The Boy Scouts Book of Stories

Chapter 17

Chapter 174,238 wordsPublic domain

"Nonsense," laughed the captain. "A Scot loves the siller first, his Maker next. Why, a Jew can't make a living in your country, Scotty."

"Possibly not, cappen; but it's no because Scotchmen are dishonest. The Lord has given us wits--that's all."

"Dead broke, Scotty?" asked Captain Bolt, idly.

"I banked the most o' my pay, sir. Ay, I'm what you might call broke."

"Too bad! Ought to have held some out. There'll be no money at Philadelphia. Owner's kickin'. Wants to save the interest, and he won't pay off till we get back."

Scotty's face assumed a rueful expression, and Captain Bolt watched it from the tail of his eye; then, before Scotty could speak, the prolonged clatter of the steward's dinner-bell began, and the captain moved towards the companion, pocketing the coins as he went. One fell on the deck, the noise of the bell preventing its fall being heard, and the captain did not see it. But Scotty did, and he watched it roll back towards the taffrail, assume a spiral motion, and lie down just aft of the quarter-bitt. The captain was now down in the cabin, but Scotty picked up the coin to hold for him until he came up. He should have let it lie.

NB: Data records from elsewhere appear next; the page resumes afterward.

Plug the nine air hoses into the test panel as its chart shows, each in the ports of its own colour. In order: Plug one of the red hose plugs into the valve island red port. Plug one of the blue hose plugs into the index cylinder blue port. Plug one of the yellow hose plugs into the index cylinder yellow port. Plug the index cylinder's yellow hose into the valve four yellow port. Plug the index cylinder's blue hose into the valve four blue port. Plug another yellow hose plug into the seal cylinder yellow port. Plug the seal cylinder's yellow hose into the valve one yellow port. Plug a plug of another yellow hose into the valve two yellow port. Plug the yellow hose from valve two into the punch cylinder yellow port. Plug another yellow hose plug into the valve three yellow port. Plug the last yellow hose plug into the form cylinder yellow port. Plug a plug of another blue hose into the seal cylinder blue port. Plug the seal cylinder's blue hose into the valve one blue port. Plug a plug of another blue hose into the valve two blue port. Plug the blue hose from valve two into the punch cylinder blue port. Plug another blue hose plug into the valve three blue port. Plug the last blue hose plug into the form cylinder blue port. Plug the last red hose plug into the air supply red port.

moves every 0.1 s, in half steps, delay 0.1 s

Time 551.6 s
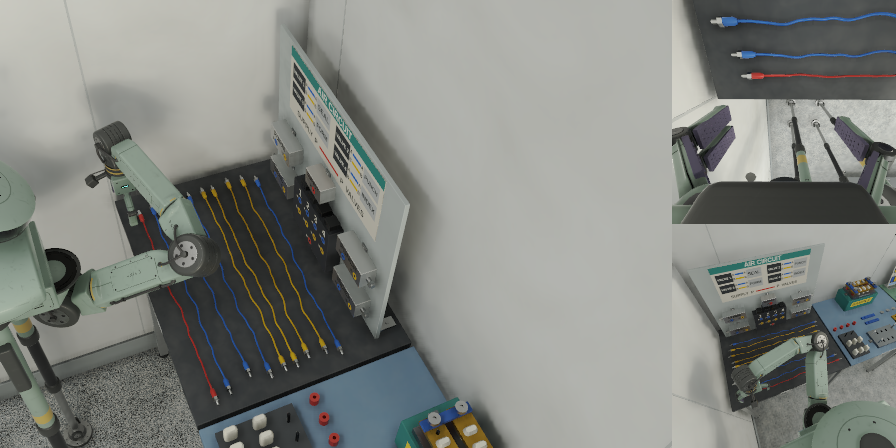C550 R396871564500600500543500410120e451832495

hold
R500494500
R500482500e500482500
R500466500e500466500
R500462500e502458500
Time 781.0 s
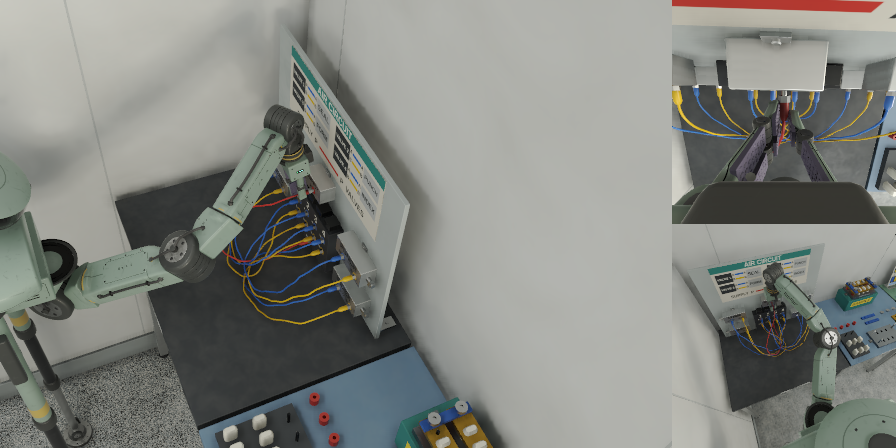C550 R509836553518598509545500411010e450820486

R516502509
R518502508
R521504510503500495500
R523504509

For it was bright and beautiful to look at, hard and slippery to the touch as he held it in his trousers pocket, a pleasing contrast to the coming emptiness of that pocket in Philadelphia. Scotty's soul went through the usual conflict in such cases, and when Captain Bolt came up, rubbing his mouth, love of Mammon had won over love of God, and he said nothing about it. Shortly after, he was relieved, and he went forward. On the way a revulsion set in, and he turned back, resolved to hand it over, as though he had forgotten; but the captain had stepped below again, and with the memory of his boasted honesty and the certainty of the captain's skepticism and ridicule in his mind, he turned again and went to the forecastle. When he had eaten his dinner, and slept four hours, he found on waking that his inclination to return it was stronger than at noon; but the certainty of being disbelieved had gained equally in strength, and the dollar remained in his pocket--a source of guilty joy and expectant misgiving. He longed for the day when it would be spent and off his mind, and calculated the days and hours before the tow would reach Philadelphia.

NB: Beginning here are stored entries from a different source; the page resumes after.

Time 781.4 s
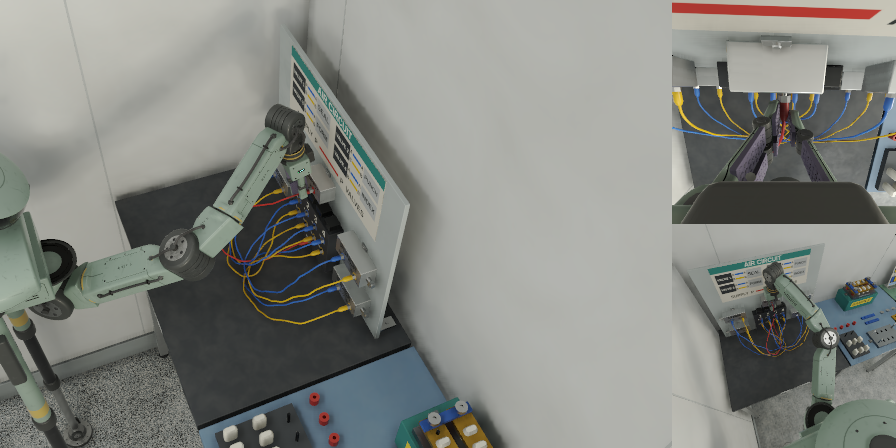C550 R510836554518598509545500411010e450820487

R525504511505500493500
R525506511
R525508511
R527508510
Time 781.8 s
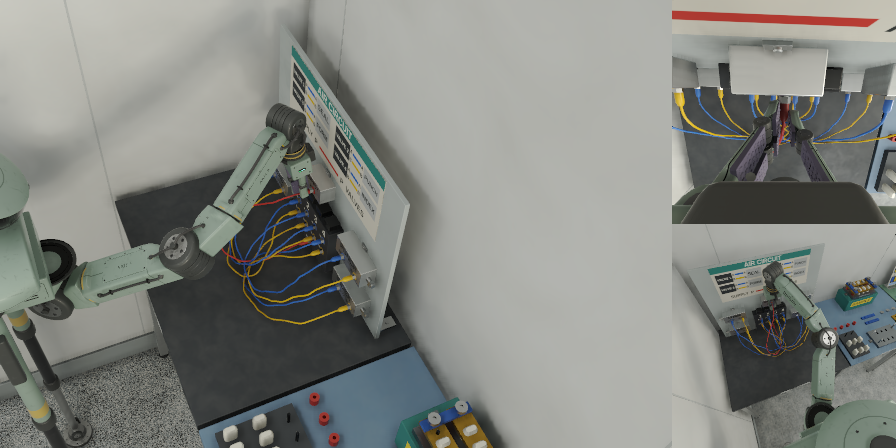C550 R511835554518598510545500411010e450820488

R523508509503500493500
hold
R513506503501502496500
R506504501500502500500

But Scotty did not reach Philadelphia; he fell overboard just within the Delaware capes and though he bawled lustily as the black side of the barge slipped by him in the darkness, and was answered in kind by his watchmates above, the noise did not reach the relentless power eleven hundred feet away, and he was left behind. But one had thrown him a life-buoy, and on this he floated until daylight, when an outbound tug picked him up. The tug was bound to Boston.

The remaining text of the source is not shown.